AMIENS	Happy is your grace,
	That can translate the stubbornness of fortune
	Into so quiet and so sweet a style.

DUKE SENIOR	Come, shall we go and kill us venison?
	And yet it irks me the poor dappled fools,
	Being native burghers of this desert city,
	Should in their own confines with forked heads
	Have their round haunches gored.

Example 3 output: random Shakespeare, using order 6 model, excerpts [link to full text]

DUKE SENIOR	Now, my co-mates and thus bolden'd, man, how now, monsieur Jaques,
	Unclaim'd of his absence, as the holly!
	Though in the slightest for the fashion of his absence, as the only wear.

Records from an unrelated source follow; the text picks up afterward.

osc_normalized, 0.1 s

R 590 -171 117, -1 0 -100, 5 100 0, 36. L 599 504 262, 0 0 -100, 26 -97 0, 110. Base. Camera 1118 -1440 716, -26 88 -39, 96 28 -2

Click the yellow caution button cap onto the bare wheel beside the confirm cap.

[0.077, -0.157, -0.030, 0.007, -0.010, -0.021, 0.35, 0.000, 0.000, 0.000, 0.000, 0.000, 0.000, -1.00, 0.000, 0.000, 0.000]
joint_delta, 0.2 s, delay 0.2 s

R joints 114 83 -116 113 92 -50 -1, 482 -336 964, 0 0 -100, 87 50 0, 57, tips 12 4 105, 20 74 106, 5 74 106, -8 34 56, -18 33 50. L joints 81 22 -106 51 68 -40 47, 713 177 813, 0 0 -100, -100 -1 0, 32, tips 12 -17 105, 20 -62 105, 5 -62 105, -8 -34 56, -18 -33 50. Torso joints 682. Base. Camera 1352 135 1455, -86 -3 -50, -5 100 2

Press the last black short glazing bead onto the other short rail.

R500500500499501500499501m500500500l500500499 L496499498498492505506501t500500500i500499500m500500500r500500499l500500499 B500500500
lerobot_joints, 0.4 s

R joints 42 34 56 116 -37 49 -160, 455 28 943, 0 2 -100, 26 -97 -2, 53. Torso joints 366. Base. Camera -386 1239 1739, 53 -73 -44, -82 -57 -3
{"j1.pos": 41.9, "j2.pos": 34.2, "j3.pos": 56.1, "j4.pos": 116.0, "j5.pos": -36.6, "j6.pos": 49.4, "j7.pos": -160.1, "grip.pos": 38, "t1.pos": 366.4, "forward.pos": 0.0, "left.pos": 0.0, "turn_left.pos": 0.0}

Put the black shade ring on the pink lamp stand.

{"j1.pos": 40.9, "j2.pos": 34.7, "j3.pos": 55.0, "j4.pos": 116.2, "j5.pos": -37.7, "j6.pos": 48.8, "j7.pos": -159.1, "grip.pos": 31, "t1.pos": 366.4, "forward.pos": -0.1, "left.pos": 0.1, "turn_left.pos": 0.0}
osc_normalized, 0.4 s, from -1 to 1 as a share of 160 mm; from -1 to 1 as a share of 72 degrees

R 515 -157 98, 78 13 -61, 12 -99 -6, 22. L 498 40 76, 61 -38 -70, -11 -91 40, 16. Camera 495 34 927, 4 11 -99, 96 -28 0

TOUCHSTONE	I care not for meed!
	This I must woo yours: your request than your father: the time,
	That ever love I broke
	my sword upon some kind of men
	Then, heigh-ho! sing, heigh-ho! sing, heigh-ho! sing, heigh-ho! unto the needless stream;
	'Poor deer,' quoth he,
	'Call me not so keen,
	Because thou the creeping hours of the sun,
	As man's feasts and women merely players:
	Thus we may rest ourselves and neglect the cottage, pasture?

	[Exit]

	[Enter DUKE FREDERICK	Can in his time in my heartily,
	And have me go with your fortune
	In all this fruit
	Till than bear
	the arm's end: I will through
	Cleanse the uses of the way to look you.
	Know you not, master,
	Sighing like upon a stone another down his bravery is not so with his effigies with my food:
	To speak my mind, and inquisition
	And unregarded age in corners throat,
	He will come hither:
	He dies that hath engender'd:
	And you to
	the bed untreasured of the brutish sting it.